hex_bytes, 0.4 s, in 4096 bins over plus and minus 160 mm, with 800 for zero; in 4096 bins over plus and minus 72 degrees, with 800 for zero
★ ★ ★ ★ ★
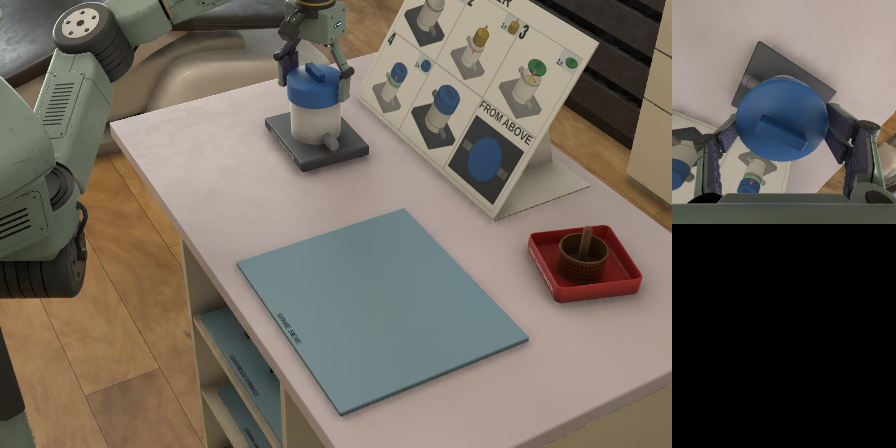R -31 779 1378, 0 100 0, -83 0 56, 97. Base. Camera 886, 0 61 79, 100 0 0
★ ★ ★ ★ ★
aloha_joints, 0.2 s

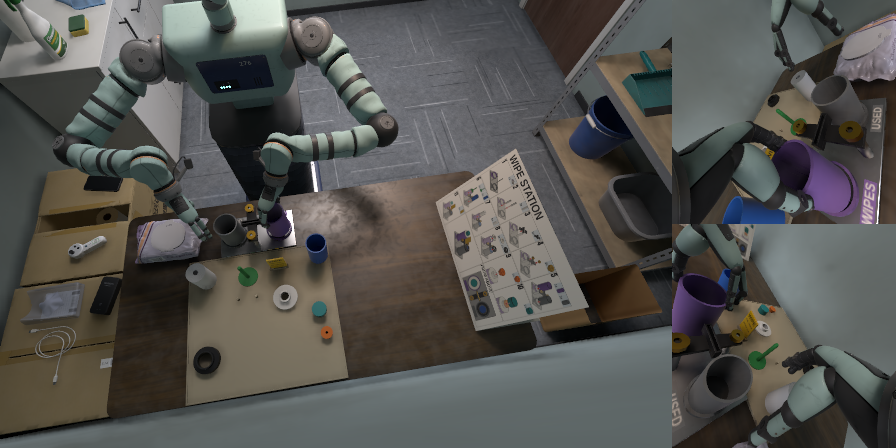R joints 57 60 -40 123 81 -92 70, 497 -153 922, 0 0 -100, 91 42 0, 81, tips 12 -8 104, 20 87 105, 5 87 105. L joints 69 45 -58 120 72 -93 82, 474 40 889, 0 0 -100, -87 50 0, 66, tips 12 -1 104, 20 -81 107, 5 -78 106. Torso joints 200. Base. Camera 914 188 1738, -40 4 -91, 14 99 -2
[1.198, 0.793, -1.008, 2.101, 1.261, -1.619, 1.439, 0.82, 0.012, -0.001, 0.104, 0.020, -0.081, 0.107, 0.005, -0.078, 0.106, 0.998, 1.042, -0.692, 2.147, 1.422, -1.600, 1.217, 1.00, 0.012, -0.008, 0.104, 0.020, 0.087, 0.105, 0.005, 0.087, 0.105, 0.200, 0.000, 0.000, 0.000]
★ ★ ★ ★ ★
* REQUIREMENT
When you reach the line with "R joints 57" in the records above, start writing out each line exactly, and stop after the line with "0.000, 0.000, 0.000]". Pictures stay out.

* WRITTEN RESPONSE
R joints 57 60 -40 123 81 -92 70, 497 -153 922, 0 0 -100, 91 42 0, 81, tips 12 -8 104, 20 87 105, 5 87 105. L joints 69 45 -58 120 72 -93 82, 474 40 889, 0 0 -100, -87 50 0, 66, tips 12 -1 104, 20 -81 107, 5 -78 106. Torso joints 200. Base. Camera 914 188 1738, -40 4 -91, 14 99 -2
[1.198, 0.793, -1.008, 2.101, 1.261, -1.619, 1.439, 0.82, 0.012, -0.001, 0.104, 0.020, -0.081, 0.107, 0.005, -0.078, 0.106, 0.998, 1.042, -0.692, 2.147, 1.422, -1.600, 1.217, 1.00, 0.012, -0.008, 0.104, 0.020, 0.087, 0.105, 0.005, 0.087, 0.105, 0.200, 0.000, 0.000, 0.000]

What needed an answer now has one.